There are certainly those who argue with some force that these gambling machines are a detriment to the economic health of citizens of an area where permitted.

It should be noted at this juncture that this writer in no way advocates state-wide use of these machines, but only points out that what is made legal for one should be made legal for all unless there is a clear and reasonable rational basis to do otherwise.

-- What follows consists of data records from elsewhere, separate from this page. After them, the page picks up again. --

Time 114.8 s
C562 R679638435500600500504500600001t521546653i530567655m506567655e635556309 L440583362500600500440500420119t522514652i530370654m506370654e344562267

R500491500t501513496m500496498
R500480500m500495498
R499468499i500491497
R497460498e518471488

Oaklawn argues mightily that it does not have a corner on the horse racing business as others can qualify to get a franchise and thereby become eligible to have electronic games of skill. Appellants rightly point out the extreme difficulty under existing law to qualify for and hold one of these franchises. See, eg., Ark. Code Ann. § 23-110-301 (d) (only one franchise per county); Ark. Code Ann. § 23-110-303 (state-wide as opposed to local option election required); Ark. Code Ann. §§ 23-110-306, 23-111-306, 23-110-303 & 304, 23-111-303 & 304 (franchise holders other than Oaklawn and Southland have to face subsequent elections to maintain their franchises); Ark. Code Ann. §§ 23-110-305, 23-111-305 (new horse racing franchisees must invest at least $3 million in plant and equipment, and new dog racing franchisees must invest at least $1 million in plant and equipment). Indeed, there is real cause to believe that it is unreasonable to expect other Arkansans will seek one of these difficult to obtain and hard to keep horse or dog racing franchises, and certainly none have despite the passage of several decades. In such circumstances this court has said:

Of course it may be argued that elasticity is found in the provision for reception of counties that may ‘hereafter’ fall within the circumscription. Practical operation, however, is to establish a system of road overseers by a process which excludes seventy-four other counties from the public policy so declared.

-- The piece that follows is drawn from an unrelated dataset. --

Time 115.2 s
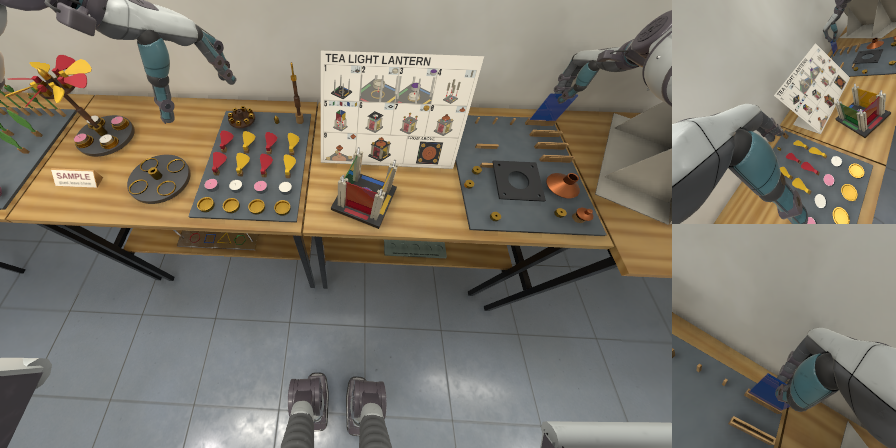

State ex rel. Burrow v. Jolly, 207 Ark. 515, 518, 181 S.W.2d 479, 481 (1944). And there is the case of Simpson v. Matthews, 184 Ark. 213, 40 S.W2d 991 (1931), where this court stated:

It is a matter of judicial knowledge that Pulaski County is the only county in the State which contains over 75,000 inhabitants or which is likely to do so for any reasonable time in the future. No ordinary increase in population will place any other county in the same class within any reasonable time. No express words could have been used by the Legislature to limit the application of the act to Pulaski county more definitely than those employed.

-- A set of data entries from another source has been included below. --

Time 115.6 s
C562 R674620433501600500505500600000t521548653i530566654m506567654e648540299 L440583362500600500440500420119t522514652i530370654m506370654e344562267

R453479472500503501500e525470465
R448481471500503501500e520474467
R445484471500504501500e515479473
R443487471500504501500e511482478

Id. at 219, 40 S.W.2d at 993. There is, therefore, a clear basis in the precedents of this court to disregard the “anyone can get one” argument made by Oaklawn relative to dog/horse racing franchises. Having said that, there is a much more weighty constitutional concern in the context of this case, and that is whether the legislature may properly select only dog and horse tracks as special favorites to have a special privilege enjoyed by no one else to make money (all in the name of economic development and in order to protect and thereby promote the businesses of dog/horse tracks) given the prohibitions of amendment 14.

See Ark. Code Ann. § 23-113-103(5).

What’s next? Making book on college football games? Roulette? Blackjack? Poker? Dice games? Is casino gambling already here in Arkansas? Probably so, much to the chagrin of the People of Arkansas (who probably think they get to vote on such things) as they are only another special act of the legislature away from every type of gambling a casino can offer. Indeed, one might reasonably argue that Act 1151 is an end run around the voters of Arkansas.